Wrangling the data for six parameters during the year

  • Define the names of the parameters and remove problematic dates (their values were NA and caused column length errors)
top_six_names <- c(
  "Zinc PM2.5 LC", "Barium PM2.5 LC", "Titanium PM2.5 LC",
  "Cerium PM2.5 LC", "Magnesium PM2.5 LC", "Copper PM2.5 LC")

dates_removed <-
  filter(
    metals_and_ions,
    metals_and_ions$Date.Local != "2021-02-03" &
      metals_and_ions$Date.Local != "2021-03-17"
  )

Wrangling data cont.

  • Use group_by and summarize functions to group the data by day and parameter name, then create a new data frame with average daily concentrations for each parameter.
summarized_df <- dates_removed %>%
  group_by(Date.Local, Parameter.Name) %>%
  summarize(average = mean(Arithmetic.Mean))

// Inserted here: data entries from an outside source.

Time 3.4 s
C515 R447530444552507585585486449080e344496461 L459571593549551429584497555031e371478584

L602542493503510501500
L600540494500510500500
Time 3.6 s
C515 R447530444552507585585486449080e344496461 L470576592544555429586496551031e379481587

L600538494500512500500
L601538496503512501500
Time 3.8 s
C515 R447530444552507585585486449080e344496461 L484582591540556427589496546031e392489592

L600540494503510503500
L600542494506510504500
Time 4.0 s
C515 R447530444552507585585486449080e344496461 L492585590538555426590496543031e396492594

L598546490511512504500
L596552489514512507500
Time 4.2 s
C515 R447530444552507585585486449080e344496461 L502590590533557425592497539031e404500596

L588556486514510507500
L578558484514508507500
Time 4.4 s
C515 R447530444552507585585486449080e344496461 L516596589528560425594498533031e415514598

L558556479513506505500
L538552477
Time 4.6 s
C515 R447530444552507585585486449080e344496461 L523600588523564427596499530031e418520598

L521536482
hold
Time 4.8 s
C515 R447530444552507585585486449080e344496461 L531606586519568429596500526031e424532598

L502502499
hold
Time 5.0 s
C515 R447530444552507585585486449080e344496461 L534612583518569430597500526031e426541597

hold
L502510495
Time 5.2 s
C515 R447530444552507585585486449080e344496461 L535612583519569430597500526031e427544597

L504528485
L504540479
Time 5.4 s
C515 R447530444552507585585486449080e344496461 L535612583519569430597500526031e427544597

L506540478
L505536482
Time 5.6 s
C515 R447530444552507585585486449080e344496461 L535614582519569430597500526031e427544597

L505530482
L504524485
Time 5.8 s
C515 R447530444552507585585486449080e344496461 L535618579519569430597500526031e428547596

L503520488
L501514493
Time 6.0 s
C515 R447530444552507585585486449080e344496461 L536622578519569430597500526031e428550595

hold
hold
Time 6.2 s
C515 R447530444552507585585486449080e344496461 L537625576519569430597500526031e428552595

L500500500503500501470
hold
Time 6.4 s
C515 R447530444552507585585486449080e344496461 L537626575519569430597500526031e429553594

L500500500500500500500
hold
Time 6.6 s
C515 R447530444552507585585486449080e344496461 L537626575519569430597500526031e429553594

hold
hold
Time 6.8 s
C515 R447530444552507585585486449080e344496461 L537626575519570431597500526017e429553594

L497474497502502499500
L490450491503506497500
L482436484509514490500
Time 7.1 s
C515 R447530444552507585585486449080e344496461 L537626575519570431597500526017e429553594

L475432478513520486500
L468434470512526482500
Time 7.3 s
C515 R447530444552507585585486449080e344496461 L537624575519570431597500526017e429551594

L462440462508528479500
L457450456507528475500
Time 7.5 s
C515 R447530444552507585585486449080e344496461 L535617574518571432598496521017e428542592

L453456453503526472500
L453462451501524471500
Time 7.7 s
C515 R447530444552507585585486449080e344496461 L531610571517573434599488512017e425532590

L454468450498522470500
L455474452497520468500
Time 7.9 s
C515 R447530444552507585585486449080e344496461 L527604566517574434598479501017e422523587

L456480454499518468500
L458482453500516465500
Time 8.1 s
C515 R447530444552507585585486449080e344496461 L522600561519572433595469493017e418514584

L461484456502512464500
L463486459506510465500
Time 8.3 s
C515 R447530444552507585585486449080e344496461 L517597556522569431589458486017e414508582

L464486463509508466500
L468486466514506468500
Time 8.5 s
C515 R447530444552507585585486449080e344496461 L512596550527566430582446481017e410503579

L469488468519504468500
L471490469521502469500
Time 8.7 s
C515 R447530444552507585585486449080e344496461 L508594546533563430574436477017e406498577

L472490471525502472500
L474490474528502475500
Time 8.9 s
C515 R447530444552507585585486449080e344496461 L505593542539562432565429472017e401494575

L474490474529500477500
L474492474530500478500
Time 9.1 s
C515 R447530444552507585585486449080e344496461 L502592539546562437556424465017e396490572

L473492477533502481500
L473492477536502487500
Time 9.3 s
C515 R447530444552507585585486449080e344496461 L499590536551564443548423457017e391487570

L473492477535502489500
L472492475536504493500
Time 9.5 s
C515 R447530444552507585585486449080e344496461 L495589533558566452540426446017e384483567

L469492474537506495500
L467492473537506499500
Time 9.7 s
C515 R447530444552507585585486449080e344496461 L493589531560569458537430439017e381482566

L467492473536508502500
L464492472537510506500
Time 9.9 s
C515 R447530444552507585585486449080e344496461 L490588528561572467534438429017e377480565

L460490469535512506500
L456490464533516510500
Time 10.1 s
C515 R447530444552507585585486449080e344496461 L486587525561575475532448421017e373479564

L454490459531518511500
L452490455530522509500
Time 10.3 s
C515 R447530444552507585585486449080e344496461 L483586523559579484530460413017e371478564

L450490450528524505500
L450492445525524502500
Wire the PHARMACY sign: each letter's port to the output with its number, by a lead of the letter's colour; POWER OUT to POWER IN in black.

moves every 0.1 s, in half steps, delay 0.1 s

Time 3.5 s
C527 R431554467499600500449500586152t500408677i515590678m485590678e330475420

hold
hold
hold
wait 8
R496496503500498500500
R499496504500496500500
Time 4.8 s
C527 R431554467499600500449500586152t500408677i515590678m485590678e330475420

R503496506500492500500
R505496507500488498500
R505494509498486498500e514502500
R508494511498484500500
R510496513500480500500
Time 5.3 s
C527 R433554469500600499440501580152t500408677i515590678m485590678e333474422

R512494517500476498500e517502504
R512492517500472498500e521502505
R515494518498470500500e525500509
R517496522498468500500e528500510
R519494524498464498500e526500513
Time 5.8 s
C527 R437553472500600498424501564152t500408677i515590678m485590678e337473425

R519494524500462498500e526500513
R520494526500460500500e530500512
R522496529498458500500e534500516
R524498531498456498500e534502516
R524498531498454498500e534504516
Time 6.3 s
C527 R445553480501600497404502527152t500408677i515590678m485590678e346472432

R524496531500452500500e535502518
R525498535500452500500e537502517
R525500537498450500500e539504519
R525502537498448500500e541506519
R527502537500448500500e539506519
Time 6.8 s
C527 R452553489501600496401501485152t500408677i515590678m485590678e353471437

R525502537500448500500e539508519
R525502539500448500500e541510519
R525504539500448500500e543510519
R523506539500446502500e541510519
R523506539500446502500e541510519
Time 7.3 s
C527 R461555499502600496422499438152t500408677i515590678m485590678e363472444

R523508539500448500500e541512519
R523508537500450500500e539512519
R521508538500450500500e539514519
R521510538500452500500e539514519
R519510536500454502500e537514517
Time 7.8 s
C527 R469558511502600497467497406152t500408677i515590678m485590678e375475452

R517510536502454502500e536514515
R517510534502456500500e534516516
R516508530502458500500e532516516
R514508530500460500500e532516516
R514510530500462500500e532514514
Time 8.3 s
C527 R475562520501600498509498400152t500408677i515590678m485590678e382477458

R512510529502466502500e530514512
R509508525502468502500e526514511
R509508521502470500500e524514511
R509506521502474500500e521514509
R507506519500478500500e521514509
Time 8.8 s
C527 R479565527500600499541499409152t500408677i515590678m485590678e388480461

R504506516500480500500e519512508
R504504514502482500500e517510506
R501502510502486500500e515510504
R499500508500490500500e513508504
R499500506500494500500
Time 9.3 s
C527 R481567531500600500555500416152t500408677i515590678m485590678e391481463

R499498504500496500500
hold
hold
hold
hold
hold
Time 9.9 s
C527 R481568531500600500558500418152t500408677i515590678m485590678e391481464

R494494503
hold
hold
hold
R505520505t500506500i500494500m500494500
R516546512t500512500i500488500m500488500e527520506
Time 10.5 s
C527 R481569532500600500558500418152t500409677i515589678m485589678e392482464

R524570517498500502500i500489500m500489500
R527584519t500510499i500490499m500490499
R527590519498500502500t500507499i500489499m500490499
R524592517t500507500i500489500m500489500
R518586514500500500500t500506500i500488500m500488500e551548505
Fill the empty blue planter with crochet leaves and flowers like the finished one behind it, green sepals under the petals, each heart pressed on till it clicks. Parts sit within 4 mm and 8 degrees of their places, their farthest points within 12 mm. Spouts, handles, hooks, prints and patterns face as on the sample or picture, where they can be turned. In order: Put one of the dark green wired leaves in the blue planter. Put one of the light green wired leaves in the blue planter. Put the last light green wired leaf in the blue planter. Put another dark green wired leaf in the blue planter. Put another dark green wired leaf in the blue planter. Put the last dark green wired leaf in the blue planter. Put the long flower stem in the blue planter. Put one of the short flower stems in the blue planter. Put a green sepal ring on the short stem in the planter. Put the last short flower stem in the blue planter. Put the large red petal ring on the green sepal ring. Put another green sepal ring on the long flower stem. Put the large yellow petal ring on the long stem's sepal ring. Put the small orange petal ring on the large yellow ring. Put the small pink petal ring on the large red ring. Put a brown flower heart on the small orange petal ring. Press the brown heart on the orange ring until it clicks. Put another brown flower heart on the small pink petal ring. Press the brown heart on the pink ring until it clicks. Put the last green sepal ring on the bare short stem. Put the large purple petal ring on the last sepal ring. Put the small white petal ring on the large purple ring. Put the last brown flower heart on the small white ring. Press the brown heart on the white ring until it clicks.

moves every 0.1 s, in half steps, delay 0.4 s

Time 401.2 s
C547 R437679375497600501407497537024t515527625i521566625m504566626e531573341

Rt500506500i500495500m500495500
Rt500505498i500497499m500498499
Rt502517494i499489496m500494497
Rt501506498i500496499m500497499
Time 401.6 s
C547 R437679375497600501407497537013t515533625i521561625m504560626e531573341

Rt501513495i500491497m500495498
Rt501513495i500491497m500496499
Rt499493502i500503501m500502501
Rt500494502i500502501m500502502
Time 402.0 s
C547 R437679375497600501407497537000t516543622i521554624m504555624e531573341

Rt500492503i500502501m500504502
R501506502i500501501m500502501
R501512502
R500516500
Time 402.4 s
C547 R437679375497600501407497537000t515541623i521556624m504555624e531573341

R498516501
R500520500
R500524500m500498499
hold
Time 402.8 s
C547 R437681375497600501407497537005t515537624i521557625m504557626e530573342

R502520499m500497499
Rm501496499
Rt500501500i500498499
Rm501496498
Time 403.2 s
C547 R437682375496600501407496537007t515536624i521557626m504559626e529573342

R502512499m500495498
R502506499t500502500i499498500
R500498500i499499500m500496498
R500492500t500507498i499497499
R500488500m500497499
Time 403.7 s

line_plot_df <- data.frame(Date = unique(summarized_df$Date.Local))


for (name in top_six_names) {
  column <- (filter(summarized_df, Parameter.Name == name))$average
  line_plot_df[word(name, 1)] <-
    c(column, rep(NA, nrow(line_plot_df) - length(column)))
}

Building the Plot

fig <- plot_ly(
  line_plot_df,
  x =  ~ Date,
  y =  ~ Zinc,
  name = "Zinc",
  type = "scatter",
  mode = "lines"
) %>% layout(
  title = "Concentrations of Five Metals during the Year",
  yaxis = list(range = list(0, 0.20),
               title = "Concentration (ug/cubic meter)")
)
fig <- fig %>% add_trace(y = ~ Titanium, name = "Titanium")
fig <- fig %>% add_trace(y = ~ Cerium, name = "Cerium")
fig <- fig %>% add_trace(y = ~ Magnesium, name = "Magnesium")
fig <- fig %>% add_trace(y = ~ Copper, name = "Copper")

Line Plot of Five Metals

Commentary on line plot

  • One of the most interesting findings is the huge spike near New Years and near July 4th. I would attribute this to the use of fireworks.

  • At several points, the trends for several metals match, i.e. spiking at the same time. This could be due to meteorological effects like haboobs kicking up dust and rocks into the air.

  • From what I could find, none of these heavy metals violate the EPA standards for PM2.5 air quality.

  • Concentrations for Magnesium and Titanium seem to be highest across several days during the summer, while Zinc is highest in spring. Cerium seems fairly unstable, reaching negative values frequently during the year. Copper is stable throughout the year.